Dipendenza

Rubrica de Il Sole 24ore “Abitare le parole”

Il primo campo semantico verso il quale ci si sente spinti – soprattutto se intrappolati all’interno di una logica positivistica – è la dipendenza intesa come stato di schiavitù nel quale viene a trovarsi chi si lascia assorbire totalmente da una realtà esterna. Fino a non poterne fare a meno. È questo il significato che ha reso il termine dipendenza altamente stigmatizzante. Per lo più accostato alla dipendenza da droghe, gioco d’azzardo, shopping compulsivo ecc.
Una certa sorpresa coglie chi si avventura nella storia e nella etimologia della parola dipendenza. Scopre infatti che si può dipendere anche da un forte desiderio, da una passione o dalla ricerca di qualcosa o di qualcuno che aiuta a raggiungere un obiettivo.

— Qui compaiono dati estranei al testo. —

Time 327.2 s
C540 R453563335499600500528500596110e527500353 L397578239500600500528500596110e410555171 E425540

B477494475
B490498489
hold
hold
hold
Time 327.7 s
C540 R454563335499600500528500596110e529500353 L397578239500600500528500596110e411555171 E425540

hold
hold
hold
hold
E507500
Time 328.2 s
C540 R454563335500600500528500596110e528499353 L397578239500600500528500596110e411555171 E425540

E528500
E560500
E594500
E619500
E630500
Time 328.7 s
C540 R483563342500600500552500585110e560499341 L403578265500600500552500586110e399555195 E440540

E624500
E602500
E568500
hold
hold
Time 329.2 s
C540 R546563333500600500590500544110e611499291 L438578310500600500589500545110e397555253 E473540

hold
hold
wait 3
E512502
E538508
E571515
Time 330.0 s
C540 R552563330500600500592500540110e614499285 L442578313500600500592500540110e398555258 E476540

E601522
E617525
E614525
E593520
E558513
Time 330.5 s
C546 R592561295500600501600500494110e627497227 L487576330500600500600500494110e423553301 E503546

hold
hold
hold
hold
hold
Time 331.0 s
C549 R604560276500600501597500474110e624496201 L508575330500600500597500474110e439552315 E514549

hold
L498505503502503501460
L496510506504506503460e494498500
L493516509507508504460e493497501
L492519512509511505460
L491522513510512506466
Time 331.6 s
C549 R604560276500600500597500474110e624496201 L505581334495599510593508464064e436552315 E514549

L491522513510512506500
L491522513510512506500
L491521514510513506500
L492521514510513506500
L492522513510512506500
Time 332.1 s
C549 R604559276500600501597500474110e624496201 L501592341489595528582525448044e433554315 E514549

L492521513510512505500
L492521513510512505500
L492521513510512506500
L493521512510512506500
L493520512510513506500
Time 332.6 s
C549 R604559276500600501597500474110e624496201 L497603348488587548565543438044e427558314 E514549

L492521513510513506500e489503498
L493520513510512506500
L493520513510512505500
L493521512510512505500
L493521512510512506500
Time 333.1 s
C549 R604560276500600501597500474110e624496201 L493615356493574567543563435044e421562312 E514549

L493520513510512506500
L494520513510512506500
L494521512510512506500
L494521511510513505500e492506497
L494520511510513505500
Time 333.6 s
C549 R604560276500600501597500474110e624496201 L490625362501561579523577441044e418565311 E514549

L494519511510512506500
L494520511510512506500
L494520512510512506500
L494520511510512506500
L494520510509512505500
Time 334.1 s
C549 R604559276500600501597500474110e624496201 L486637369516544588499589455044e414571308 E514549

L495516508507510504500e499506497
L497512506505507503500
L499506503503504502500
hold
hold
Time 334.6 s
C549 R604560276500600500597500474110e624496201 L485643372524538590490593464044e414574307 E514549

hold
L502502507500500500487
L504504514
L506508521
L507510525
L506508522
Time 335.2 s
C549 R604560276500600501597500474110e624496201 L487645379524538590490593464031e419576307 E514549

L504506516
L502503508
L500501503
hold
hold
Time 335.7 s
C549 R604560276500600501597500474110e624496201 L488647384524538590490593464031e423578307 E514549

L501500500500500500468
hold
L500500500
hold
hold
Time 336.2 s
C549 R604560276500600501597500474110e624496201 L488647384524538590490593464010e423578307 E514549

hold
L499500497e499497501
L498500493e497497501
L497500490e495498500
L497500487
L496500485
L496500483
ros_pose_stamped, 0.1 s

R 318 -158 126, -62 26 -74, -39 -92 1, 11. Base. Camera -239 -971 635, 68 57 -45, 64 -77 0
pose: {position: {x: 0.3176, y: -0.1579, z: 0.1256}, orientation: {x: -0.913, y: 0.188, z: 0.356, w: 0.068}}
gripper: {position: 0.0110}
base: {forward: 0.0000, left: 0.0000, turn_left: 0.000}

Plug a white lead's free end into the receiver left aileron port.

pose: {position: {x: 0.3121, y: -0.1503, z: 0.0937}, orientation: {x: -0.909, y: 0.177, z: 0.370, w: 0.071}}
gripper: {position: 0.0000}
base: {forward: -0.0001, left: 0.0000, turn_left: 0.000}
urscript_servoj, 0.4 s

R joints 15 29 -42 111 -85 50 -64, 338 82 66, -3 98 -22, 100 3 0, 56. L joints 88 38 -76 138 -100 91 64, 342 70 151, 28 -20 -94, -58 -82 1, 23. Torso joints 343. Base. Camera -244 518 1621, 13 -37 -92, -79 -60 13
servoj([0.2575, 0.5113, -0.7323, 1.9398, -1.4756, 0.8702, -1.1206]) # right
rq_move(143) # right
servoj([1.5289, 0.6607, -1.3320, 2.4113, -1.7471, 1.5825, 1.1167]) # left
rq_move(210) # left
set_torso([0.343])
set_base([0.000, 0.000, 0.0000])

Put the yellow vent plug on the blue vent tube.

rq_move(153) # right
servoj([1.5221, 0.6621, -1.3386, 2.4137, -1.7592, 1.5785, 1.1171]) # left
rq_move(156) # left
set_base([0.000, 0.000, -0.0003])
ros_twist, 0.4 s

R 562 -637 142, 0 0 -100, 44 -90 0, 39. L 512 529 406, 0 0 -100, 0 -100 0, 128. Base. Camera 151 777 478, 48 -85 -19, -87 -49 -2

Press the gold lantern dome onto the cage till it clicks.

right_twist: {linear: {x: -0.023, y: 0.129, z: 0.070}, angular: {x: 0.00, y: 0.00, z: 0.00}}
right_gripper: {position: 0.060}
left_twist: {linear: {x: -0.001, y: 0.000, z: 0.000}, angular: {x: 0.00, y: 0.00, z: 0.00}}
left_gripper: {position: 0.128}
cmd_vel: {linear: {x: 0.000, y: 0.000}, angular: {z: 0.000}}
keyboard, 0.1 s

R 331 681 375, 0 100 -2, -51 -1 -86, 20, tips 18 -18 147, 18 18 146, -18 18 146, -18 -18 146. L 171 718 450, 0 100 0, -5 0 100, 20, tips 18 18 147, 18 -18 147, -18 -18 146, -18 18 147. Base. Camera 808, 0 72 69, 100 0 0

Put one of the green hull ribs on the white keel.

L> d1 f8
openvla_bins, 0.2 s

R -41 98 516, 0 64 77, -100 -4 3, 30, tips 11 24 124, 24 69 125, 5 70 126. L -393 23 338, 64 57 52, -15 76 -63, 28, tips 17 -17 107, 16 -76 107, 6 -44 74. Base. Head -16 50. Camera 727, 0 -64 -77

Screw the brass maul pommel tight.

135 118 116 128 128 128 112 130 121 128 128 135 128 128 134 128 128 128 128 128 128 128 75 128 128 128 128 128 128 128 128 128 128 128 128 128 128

Per superare la confusione o contraddittorietà che può accompagnare l’approccio alla parola dipendenza, basta affacciarsi sulla condivisa distinzione, presente nella lingua inglese, tra la dipendenza come dependence e la dipendenza come addiction. Nel primo caso, la dependence è la situazione patologica di un organismo che, per funzionare, ha bisogno esclusivo di una sostanza. L’addiction, invece, è lo stato psicologico di chi, per sentirsi pienamente riuscito, avverte forte il bisogno di mettersi in gioco per raggiungere una meta. Al punto che il non farlo svuota di senso la propria esistenza.
A rendere positivo o negativo il significato della parola dipendenza è l’oggetto dal quale si dipende. Sicché percepirsi dipendenti è, sì, segno di vulnerabilità, ma non ancora di una fragilità che paralizza. Ci si può infatti percepire vulnerabili ma, proprio per questo, sentirsi spinti ad abbandonare ogni presunzione di autosufficienza. A vivere cioè lo stato di dipendenza senza sentirsi egoferiti, anzi a viverlo provando a dargli un senso. Pur sapendo che, così facendo, ci si allontana dall’ideale umanista che, già presso i Greci, si nutriva di autarchia, autonomia e autosufficienza. Tanto da far dire a Cartesio che «perfetto è ciò che non dipende da nulla». Nell’autore del Discorso sul metodo la dipendenza è solo sinonimo di schiavitù.
La straordinaria esperienza della vita intrauterina – ritenuta negativamente, da Freud, l’inizio del sentimento di dipendenza – apre invece alla possibilità di guardare alla dipendenza come allo stato che ci permette di dire la verità su quello che siamo. E che spinge a scegliere se vivere la condizione di dipendenza da schiavi, oppure – proprio perché dipendenti – sentirsi chiamati a fare poca o tanta strada in compagnia di chi – come pure di un ideale – aiuta a trasformare la dipendenza in porta aperta verso relazioni generative.